Only  $\rm BQ1$  has more favourable values with  $N = 50000$ .


Solution

(1)  The compression factor is defined as the quotient of the lengths of the LZW output sequence  $(L)$  and input sequence  $(N = 10000)$:

$${\rm BQ1:}\hspace{0.3cm} K \hspace{0.2cm} = \hspace{0.2cm} \frac{6800}{10000}\hspace{0.15cm}\underline{= 0.680}\hspace{0.05cm},$$
$$ {\rm BQ2:}\hspace{0.3cm} K \hspace{0.2cm} = \hspace{0.2cm} \frac{12330}{10000}\hspace{0.15cm}\underline{= 1.233}\hspace{0.05cm}. $$
  • Of course, the LZW coding only makes sense with the redundant binary source  $\rm BQ1$ .  Here the amount of data can be reduced by  $1-0.68=32\%$ .
  • With the redundancy-free binary source  $\rm BQ2$ , on the other hand, the LZW coding leads to a  $1.233-1=23.3\%$  larger data quantity.


(2)  From the given equation we obtain with  $N = 10000$:

$${\rm BQ1:}\hspace{0.3cm} H = 0.5\hspace{0.05cm},\hspace{0.2cm} r(N=10000) \hspace{0.2cm} = \hspace{0.2cm}1 - \frac{0.5 \cdot N}{L } = 1 - \frac{5000}{6800 } \hspace{0.15cm}\underline{\approx 26.5\,\%}\hspace{0.05cm},$$
$$ {\rm BQ2:}\hspace{0.3cm} H = 1.0\hspace{0.05cm},\hspace{0.2cm} r(N=10000) \hspace{0.2cm} = \hspace{0.2cm}1 - \frac{N}{L } = 1 - \frac{10000}{12330 } \hspace{0.15cm}\underline{\approx 19\,\%}\hspace{0.05cm}.$$
  • The residual redundancy indicates the (relative) redundancy of the LZW output sequence.
  • Although the source  $\rm BQ1$  is more suitable for LZW coding than the redundancy-free source  $\rm BQ2$,   $\rm BQ1$  results in a larger residual redundancy because of the redundancy in the input sequence.
  • A smaller residual redundancy  $r(N)$  for a given  $N$  therefore says nothing about whether LZW coding is useful for the source at hand.
  • For this, the compression factor  $K(N)$  must be considered.   In general, the following relationship between  $r(N)$  and  $K(N)$ applies:
$$r(N) = 1 - \frac{H}{K(N)}\hspace{0.05cm},\hspace{0.5cm} K(N) = H \cdot (1- r(N)) \hspace{0.05cm}.$$


(3)  From the table on the information page one can read  (or deduce)

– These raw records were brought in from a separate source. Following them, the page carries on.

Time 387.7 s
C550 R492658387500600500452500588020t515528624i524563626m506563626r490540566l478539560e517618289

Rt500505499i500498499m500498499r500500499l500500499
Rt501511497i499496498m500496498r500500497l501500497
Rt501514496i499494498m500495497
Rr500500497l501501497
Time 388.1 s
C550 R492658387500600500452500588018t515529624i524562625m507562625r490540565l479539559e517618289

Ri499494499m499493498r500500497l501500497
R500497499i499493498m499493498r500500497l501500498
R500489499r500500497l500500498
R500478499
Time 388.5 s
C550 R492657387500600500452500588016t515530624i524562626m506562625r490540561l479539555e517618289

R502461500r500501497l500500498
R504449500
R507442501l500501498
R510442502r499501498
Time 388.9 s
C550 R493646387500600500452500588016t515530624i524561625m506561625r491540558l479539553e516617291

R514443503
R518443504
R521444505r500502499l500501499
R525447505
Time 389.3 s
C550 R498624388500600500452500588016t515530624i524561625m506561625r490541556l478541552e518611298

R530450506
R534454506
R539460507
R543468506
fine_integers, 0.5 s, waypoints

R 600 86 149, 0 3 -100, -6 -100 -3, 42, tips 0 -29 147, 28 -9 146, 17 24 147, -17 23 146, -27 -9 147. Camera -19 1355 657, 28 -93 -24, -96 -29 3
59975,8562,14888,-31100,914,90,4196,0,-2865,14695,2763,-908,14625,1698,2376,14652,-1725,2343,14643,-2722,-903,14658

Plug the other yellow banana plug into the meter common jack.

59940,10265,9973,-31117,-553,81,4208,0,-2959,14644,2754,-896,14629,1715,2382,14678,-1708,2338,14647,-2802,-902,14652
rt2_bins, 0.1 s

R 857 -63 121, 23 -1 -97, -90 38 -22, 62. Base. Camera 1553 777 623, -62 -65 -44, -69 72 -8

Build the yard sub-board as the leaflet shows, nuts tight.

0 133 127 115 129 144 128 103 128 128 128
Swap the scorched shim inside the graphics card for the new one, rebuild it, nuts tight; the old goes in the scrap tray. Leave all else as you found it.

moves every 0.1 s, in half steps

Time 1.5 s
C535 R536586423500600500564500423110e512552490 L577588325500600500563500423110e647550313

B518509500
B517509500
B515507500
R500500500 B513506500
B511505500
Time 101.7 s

  • for the redundant binary source  $\rm BQ1$:
$$L(N = 50000) = 32100\hspace{0.05cm},\hspace{0.5cm} K(N = 50000) = 0.642\hspace{0.05cm},\hspace{0.5cm}r(N = 50000) \hspace{0.15cm}\underline {= 22.2\,\% \hspace{0.05cm}},$$
  • for the redundancy-free binary source  $\rm BQ2$:
$$L(N = 50000) = 59595\hspace{0.05cm},\hspace{0.5cm} K(N = 50000) = 1.192\hspace{0.05cm},\hspace{0.5cm}r(N = 50000) \hspace{0.15cm}\underline {= 16.1\,\% \hspace{0.05cm}}.$$

Statements 1 and 2 are therefore correct:

  • For both sources the compression factor  $K(N)$  is smaller for  $N = 50000$  than for  $N = 10000$.
  • The same applies to the residual redundancy:   $r(N = 50000) < r(N = 10000)$.
  • Both with regard to  $K(N)$  and  $r(N)$  "more favourable"  values result with larger  $N$ , even if, as with the redundancy-free binary source  $\rm BQ2$, 
    the application of Lempel–Ziv actually leads to a deterioration.